Exploring the Salerno Model for Rogue Wave Generation: A Linear Stability Analysis Beyond the DNLS and AL Limits

• Published in: International journal of theoretical physics Vol. 62; no. 8
• Main Authors: Gupta, Mishu, Gupta, Rama, Malhotra, Shivani
• Format: Journal Article
• Language: English
• Published: New York Springer US 29.07.2023
• Subjects: Elementary Particles; Mathematical and Computational Physics; Physics; Physics and Astronomy; Quantum Field Theory; Quantum Physics; Theoretical; Mathematical modelling of rogue waves; Salerno model; Linearisation; Stability; Perturbation; Phase portraits
• ISSN: 1572-9575; 1572-9575
• DOI: 10.1007/s10773-023-05419-4

This study presents a detailed analysis of the Salerno equation, which is a novel mathematical model for rogue wave generation.
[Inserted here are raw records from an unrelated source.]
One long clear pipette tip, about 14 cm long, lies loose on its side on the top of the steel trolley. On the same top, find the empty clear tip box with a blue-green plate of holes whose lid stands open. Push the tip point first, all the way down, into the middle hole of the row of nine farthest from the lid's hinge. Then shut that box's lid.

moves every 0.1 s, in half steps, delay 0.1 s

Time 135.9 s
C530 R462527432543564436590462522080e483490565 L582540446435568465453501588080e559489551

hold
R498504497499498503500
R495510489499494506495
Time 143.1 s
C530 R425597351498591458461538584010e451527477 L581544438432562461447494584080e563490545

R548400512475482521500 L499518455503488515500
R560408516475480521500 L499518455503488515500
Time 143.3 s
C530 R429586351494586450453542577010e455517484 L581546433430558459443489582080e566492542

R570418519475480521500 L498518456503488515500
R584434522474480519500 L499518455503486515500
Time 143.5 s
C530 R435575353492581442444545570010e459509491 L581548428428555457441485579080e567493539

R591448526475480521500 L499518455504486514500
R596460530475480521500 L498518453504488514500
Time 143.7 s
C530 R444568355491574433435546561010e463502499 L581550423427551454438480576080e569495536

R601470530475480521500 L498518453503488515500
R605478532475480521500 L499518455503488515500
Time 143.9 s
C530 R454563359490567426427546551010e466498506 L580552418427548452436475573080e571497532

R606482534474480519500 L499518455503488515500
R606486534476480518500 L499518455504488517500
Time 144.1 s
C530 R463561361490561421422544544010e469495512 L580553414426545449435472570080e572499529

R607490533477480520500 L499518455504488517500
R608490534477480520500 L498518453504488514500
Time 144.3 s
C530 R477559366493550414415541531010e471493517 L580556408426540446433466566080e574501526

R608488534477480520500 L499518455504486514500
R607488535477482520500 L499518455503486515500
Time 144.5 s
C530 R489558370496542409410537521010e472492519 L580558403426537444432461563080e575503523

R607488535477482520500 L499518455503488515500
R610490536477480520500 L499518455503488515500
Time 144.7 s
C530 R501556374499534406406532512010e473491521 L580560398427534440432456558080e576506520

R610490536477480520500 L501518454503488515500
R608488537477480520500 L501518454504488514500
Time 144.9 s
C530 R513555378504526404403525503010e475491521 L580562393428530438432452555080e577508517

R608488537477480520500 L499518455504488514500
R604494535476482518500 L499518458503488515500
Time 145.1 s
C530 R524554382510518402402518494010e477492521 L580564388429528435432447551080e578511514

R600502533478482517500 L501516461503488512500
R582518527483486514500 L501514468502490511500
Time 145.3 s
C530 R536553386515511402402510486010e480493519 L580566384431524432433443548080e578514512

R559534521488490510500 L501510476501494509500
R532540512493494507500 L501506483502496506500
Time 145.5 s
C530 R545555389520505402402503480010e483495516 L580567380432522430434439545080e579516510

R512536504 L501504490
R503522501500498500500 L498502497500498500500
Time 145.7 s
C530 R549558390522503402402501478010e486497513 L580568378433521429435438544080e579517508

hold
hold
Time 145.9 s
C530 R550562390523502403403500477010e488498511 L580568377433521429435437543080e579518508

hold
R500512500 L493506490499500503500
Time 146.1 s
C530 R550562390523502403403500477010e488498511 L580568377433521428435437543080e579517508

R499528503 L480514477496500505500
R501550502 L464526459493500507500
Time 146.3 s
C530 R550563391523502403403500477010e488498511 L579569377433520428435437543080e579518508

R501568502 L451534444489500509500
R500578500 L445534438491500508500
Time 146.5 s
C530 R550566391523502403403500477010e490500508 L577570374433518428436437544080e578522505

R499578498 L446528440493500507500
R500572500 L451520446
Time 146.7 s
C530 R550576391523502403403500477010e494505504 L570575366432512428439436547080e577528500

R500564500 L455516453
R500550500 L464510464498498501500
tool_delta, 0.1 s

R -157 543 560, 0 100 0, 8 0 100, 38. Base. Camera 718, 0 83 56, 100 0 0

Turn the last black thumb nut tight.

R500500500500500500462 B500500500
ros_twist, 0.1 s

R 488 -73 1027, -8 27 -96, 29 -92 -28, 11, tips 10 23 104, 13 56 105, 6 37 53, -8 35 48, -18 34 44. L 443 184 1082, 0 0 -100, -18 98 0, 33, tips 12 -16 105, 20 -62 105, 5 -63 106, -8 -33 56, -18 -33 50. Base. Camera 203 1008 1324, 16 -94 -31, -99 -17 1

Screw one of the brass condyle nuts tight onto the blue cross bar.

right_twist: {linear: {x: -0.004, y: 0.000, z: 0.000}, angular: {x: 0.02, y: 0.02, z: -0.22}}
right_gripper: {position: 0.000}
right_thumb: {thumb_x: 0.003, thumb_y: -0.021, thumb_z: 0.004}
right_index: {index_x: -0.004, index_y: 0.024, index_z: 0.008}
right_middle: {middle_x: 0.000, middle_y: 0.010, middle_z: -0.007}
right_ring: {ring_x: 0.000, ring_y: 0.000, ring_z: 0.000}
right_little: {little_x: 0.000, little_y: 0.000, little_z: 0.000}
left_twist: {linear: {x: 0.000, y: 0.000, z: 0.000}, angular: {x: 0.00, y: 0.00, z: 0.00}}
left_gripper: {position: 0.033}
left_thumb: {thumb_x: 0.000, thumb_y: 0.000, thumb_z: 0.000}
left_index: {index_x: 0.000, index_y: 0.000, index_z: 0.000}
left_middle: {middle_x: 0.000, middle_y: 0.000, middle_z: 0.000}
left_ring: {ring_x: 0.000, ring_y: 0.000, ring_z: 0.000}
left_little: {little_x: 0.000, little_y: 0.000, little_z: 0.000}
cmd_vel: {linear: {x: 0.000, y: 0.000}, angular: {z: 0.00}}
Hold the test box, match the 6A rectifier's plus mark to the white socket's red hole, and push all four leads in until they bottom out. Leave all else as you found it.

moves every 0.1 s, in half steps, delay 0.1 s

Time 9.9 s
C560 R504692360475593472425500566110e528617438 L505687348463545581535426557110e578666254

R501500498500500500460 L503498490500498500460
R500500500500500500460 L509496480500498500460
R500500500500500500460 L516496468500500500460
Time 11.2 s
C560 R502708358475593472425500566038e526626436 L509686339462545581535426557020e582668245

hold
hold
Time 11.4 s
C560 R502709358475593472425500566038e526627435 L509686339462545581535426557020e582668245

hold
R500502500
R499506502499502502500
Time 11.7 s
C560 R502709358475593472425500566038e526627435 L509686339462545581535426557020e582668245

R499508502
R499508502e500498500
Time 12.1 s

The model bridges the discrete nonlinear Schrödinger model and the integrable Ablowitz-Ladik model. The dispersion relation is calculated to understand the relationship between the wavenumber and system parameters, and the study examines very high values of nonlinearity parameters. It is found that unstable spirals exist in this regime, and their fluctuations are subject to more underlying modes. The Jacobian and monodromy matrix calculations reveal the existence of rogue waves, and it is observed that knowledge of how the free parameters may help to tune and control rogue wave generation. The study provides an inclusive and innovative solution for energy and finds application in the generation of oceanic waves, optical lattices, Bose-Einstein condensates, and photorefractive crystals. The results of the stabilitsis of rogue waves for the Salerno model, obtained using linearization techniques, the evaluation of perturbation equation, evaluation of fixed points of the monodromy matrix closest to the rogue wave initial condition, phase portraits of the linearized and perturbed equation, are discussed in detail. Overall, this study significantly contributes to the understanding of rogue waves in nonlinear systems and highlights the potential of the Salerno equation for practical applications, providing insights into their complex dynamics and control, which can be beneficial in designing experiments for practical applications.